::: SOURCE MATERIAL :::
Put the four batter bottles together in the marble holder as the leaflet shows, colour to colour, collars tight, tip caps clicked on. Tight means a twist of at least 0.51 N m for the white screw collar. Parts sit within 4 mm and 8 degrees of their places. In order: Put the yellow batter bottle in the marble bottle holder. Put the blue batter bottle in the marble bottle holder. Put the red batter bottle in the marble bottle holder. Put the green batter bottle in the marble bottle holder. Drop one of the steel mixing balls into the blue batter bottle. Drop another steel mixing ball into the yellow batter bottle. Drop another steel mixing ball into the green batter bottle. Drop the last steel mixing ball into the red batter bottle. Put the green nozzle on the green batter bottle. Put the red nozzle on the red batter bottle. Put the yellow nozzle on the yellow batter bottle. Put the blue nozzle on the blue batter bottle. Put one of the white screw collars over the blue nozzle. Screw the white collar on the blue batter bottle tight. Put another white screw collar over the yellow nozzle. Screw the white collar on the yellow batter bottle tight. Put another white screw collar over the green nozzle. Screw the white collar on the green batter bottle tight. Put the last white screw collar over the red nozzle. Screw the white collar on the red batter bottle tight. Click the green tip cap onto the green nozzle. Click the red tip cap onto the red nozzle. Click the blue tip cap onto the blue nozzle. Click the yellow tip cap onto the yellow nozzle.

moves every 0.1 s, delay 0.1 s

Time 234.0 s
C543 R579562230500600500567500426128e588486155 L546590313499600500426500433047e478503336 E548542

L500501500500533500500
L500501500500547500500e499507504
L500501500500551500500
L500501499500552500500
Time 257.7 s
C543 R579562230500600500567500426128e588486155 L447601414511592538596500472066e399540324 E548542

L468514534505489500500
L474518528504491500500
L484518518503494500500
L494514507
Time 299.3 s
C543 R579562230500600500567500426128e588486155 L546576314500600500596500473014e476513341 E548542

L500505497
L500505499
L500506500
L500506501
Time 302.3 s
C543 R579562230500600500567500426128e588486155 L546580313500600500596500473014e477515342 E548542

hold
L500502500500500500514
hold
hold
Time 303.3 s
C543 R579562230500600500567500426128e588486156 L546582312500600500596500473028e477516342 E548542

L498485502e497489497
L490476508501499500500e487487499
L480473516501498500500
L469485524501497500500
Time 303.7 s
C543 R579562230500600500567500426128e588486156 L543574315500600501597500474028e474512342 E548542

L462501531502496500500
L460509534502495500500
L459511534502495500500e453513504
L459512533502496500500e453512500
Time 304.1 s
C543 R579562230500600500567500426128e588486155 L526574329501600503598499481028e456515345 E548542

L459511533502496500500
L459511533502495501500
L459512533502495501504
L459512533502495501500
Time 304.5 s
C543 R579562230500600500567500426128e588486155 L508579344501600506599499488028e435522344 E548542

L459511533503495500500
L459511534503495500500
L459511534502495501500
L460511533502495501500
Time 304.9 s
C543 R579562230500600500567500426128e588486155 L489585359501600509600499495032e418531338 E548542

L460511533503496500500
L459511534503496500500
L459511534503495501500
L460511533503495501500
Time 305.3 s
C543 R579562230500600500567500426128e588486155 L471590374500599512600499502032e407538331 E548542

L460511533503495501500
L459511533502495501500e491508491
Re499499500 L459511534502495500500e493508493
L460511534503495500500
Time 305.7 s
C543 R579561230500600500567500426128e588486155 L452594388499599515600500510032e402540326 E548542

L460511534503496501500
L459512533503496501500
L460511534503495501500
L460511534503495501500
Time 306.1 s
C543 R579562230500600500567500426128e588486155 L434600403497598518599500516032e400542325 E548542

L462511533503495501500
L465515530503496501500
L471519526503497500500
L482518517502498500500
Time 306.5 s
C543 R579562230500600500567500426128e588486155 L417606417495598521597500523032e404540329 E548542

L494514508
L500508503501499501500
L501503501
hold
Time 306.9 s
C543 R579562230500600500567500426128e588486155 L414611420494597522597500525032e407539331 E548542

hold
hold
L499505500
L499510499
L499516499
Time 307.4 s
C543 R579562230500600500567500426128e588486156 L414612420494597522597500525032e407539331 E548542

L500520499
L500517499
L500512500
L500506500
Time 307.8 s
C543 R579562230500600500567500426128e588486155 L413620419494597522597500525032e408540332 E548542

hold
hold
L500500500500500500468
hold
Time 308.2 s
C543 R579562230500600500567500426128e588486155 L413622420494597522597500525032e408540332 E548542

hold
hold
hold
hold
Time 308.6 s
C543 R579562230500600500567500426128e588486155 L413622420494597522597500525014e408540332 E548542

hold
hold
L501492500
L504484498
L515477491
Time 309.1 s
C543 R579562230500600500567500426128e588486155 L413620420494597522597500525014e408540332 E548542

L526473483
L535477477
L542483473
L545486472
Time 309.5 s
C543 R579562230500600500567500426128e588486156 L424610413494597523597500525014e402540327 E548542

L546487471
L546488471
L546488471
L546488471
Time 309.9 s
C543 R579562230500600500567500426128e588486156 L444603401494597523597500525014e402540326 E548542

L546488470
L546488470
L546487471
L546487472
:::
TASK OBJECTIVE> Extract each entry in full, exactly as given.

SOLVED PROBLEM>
Put the four batter bottles together in the marble holder as the leaflet shows, colour to colour, collars tight, tip caps clicked on. Tight means a twist of at least 0.51 N m for the white screw collar. Parts sit within 4 mm and 8 degrees of their places. In order: Put the yellow batter bottle in the marble bottle holder. Put the blue batter bottle in the marble bottle holder. Put the red batter bottle in the marble bottle holder. Put the green batter bottle in the marble bottle holder. Drop one of the steel mixing balls into the blue batter bottle. Drop another steel mixing ball into the yellow batter bottle. Drop another steel mixing ball into the green batter bottle. Drop the last steel mixing ball into the red batter bottle. Put the green nozzle on the green batter bottle. Put the red nozzle on the red batter bottle. Put the yellow nozzle on the yellow batter bottle. Put the blue nozzle on the blue batter bottle. Put one of the white screw collars over the blue nozzle. Screw the white collar on the blue batter bottle tight. Put another white screw collar over the yellow nozzle. Screw the white collar on the yellow batter bottle tight. Put another white screw collar over the green nozzle. Screw the white collar on the green batter bottle tight. Put the last white screw collar over the red nozzle. Screw the white collar on the red batter bottle tight. Click the green tip cap onto the green nozzle. Click the red tip cap onto the red nozzle. Click the blue tip cap onto the blue nozzle. Click the yellow tip cap onto the yellow nozzle.

moves every 0.1 s, delay 0.1 s

Time 234.0 s
C543 R579562230500600500567500426128e588486155 L546590313499600500426500433047e478503336 E548542

L500501500500533500500
L500501500500547500500e499507504
L500501500500551500500
L500501499500552500500
Time 257.7 s
C543 R579562230500600500567500426128e588486155 L447601414511592538596500472066e399540324 E548542

L468514534505489500500
L474518528504491500500
L484518518503494500500
L494514507
Time 299.3 s
C543 R579562230500600500567500426128e588486155 L546576314500600500596500473014e476513341 E548542

L500505497
L500505499
L500506500
L500506501
Time 302.3 s
C543 R579562230500600500567500426128e588486155 L546580313500600500596500473014e477515342 E548542

hold
L500502500500500500514
hold
hold
Time 303.3 s
C543 R579562230500600500567500426128e588486156 L546582312500600500596500473028e477516342 E548542

L498485502e497489497
L490476508501499500500e487487499
L480473516501498500500
L469485524501497500500
Time 303.7 s
C543 R579562230500600500567500426128e588486156 L543574315500600501597500474028e474512342 E548542

L462501531502496500500
L460509534502495500500
L459511534502495500500e453513504
L459512533502496500500e453512500
Time 304.1 s
C543 R579562230500600500567500426128e588486155 L526574329501600503598499481028e456515345 E548542

L459511533502496500500
L459511533502495501500
L459512533502495501504
L459512533502495501500
Time 304.5 s
C543 R579562230500600500567500426128e588486155 L508579344501600506599499488028e435522344 E548542

L459511533503495500500
L459511534503495500500
L459511534502495501500
L460511533502495501500
Time 304.9 s
C543 R579562230500600500567500426128e588486155 L489585359501600509600499495032e418531338 E548542

L460511533503496500500
L459511534503496500500
L459511534503495501500
L460511533503495501500
Time 305.3 s
C543 R579562230500600500567500426128e588486155 L471590374500599512600499502032e407538331 E548542

L460511533503495501500
L459511533502495501500e491508491
Re499499500 L459511534502495500500e493508493
L460511534503495500500
Time 305.7 s
C543 R579561230500600500567500426128e588486155 L452594388499599515600500510032e402540326 E548542

L460511534503496501500
L459512533503496501500
L460511534503495501500
L460511534503495501500
Time 306.1 s
C543 R579562230500600500567500426128e588486155 L434600403497598518599500516032e400542325 E548542

L462511533503495501500
L465515530503496501500
L471519526503497500500
L482518517502498500500
Time 306.5 s
C543 R579562230500600500567500426128e588486155 L417606417495598521597500523032e404540329 E548542

L494514508
L500508503501499501500
L501503501
hold
Time 306.9 s
C543 R579562230500600500567500426128e588486155 L414611420494597522597500525032e407539331 E548542

hold
hold
L499505500
L499510499
L499516499
Time 307.4 s
C543 R579562230500600500567500426128e588486156 L414612420494597522597500525032e407539331 E548542

L500520499
L500517499
L500512500
L500506500
Time 307.8 s
C543 R579562230500600500567500426128e588486155 L413620419494597522597500525032e408540332 E548542

hold
hold
L500500500500500500468
hold
Time 308.2 s
C543 R579562230500600500567500426128e588486155 L413622420494597522597500525032e408540332 E548542

hold
hold
hold
hold
Time 308.6 s
C543 R579562230500600500567500426128e588486155 L413622420494597522597500525014e408540332 E548542

hold
hold
L501492500
L504484498
L515477491
Time 309.1 s
C543 R579562230500600500567500426128e588486155 L413620420494597522597500525014e408540332 E548542

L526473483
L535477477
L542483473
L545486472
Time 309.5 s
C543 R579562230500600500567500426128e588486156 L424610413494597523597500525014e402540327 E548542

L546487471
L546488471
L546488471
L546488471
Time 309.9 s
C543 R579562230500600500567500426128e588486156 L444603401494597523597500525014e402540326 E548542

L546488470
L546488470
L546487471
L546487472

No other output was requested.